According to some aspects, database 235 is configured to store the source dataset, the target dataset, the machine learning model, the hard subset, the transferability metric, the intermediate target embedding, the intermediate source embedding, the plurality of intermediate target embeddings, a plurality of intermediate source embeddings, the similarity score, the hardness score, the pairwise similarity activation matrix, the transferability threshold, the alternative source dataset, the alternative machine learning model, the alternative hard subset, the alternative transferability metric, the alternative target dataset, the input data, the label, the fine-tuned machine learning model, or a combination thereof. Database 235 is an example of, or includes aspects of, the corresponding element described with reference to FIG. 1. In some cases, database 235 is omitted from data processing apparatus 200 and is included in a different apparatus to provide the functions described herein.

FIG. 3 shows an example of data flow in a data processing apparatus 300 for determining a transferability of a machine learning model according to aspects of the present disclosure. The example shown includes data processing apparatus 300, target dataset 305, source dataset 310, machine learning model 315, selection component 320, intermediate target embedding 325, intermediate source embedding 330, similarity score 335, hardness score 340, hard subset 345, transferability component 350, and transferability metric 355.

Data processing apparatus 300 is an example of, or includes aspects of, the corresponding element described with reference to FIGS. 1-2 and 4-5. Machine learning model 315 is an example of, or includes aspects of, the corresponding element described with reference to FIGS. 2 and 4. Selection component 320 is an example of, or includes aspects of, the corresponding element described with reference to FIG. 2. Transferability component 350 is an example of, or includes aspects of, the corresponding element described with reference to FIGS. 2 and 4. Transferability metric 355 is an example of, or includes aspects of, the corresponding element described with reference to FIG. 4.

In the example shown by FIG. 3, selection component 320 obtains target dataset 305, source dataset 310, and machine learning model 315 from a database (such as the database described with reference to FIGS. 1 and 2), a user device (such as the user device described with reference to FIG. 1), or a combination thereof.
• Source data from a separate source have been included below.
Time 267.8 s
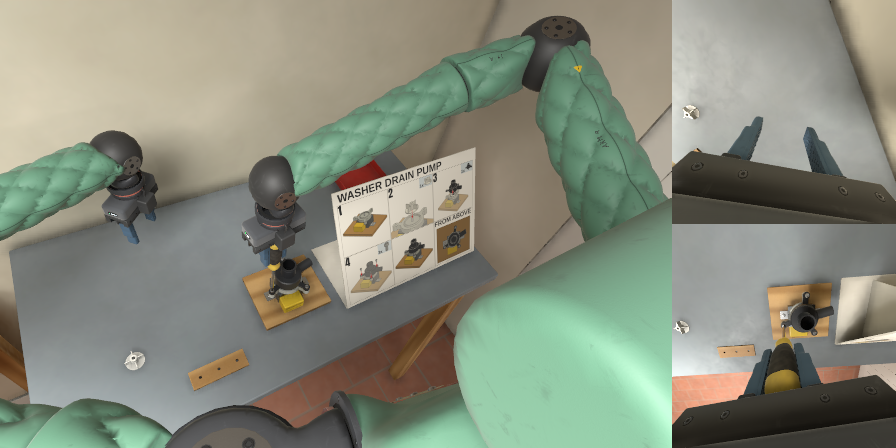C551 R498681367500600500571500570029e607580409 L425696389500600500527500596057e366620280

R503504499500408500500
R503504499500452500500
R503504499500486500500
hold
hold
In some cases, machine learning model 315 is trained on source dataset 310.

Selection component 320 computes intermediate target embedding 325 for each sample of target dataset 305 using machine learning model 315, computes intermediate source embedding 330 for each sample of source dataset 310 using machine learning model 315, and computes similarity score 335 based on intermediate target embedding 325 and intermediate source embedding 330. Source embedding computes hardness score 340 for each sample of target dataset 305 based on similarity score 335. Selection component 320 selects hard subset 345 from target dataset 305 based on hardness score 340 and provides hard subset 345 to transferability component 350. Transferability component 350 computes transferability metric 355 for target dataset 305 based on hard subset 345.
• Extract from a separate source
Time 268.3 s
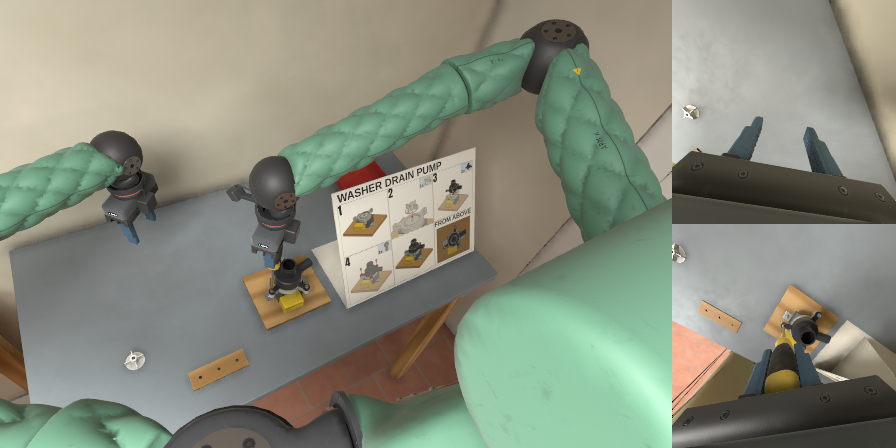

FIG. 4 shows an example of data flow in a data processing apparatus 400 for training a machine learning model according to aspects of the present disclosure. The example shown includes data processing apparatus 400, transferability component 405, transferability threshold 410, transferability metric 415, training component 420, target dataset 425, machine learning model 430, and fine-tuned machine learning model 435.
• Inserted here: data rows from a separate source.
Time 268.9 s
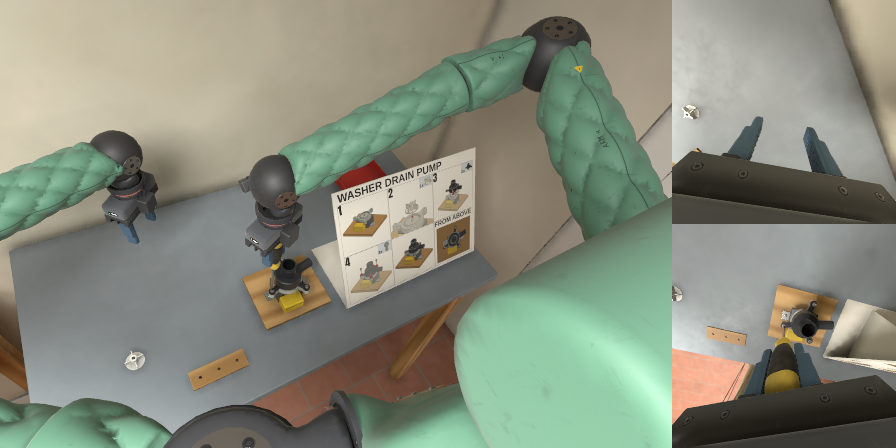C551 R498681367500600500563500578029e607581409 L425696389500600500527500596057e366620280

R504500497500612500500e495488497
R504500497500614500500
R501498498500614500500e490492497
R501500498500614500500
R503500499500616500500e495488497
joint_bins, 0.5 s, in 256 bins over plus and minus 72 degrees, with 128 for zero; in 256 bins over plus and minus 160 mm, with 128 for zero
Data processing apparatus 400 is an example of, or includes aspects of, the corresponding element described with reference to FIGS. 1-3 and 5. Transferability component 405 is an example of, or includes aspects of, the corresponding element described with reference to FIGS. 2 and 3. Transferability metric 415 is an example of, or includes aspects of, the corresponding element described with reference to FIG. 3. Training component 420 is an example of, or includes aspects of, the corresponding element described with reference to FIG. 2. Target dataset 425 is an example of, or includes aspects of, the corresponding element described with reference to FIG. 3. Machine learning model 430 is an example of, or includes aspects of, the corresponding element described with reference to FIGS. 2 and 3. Fine-tuned machine learning model 435 is an example of, or includes aspects of, the corresponding element described with reference to FIGS. 2 and 5.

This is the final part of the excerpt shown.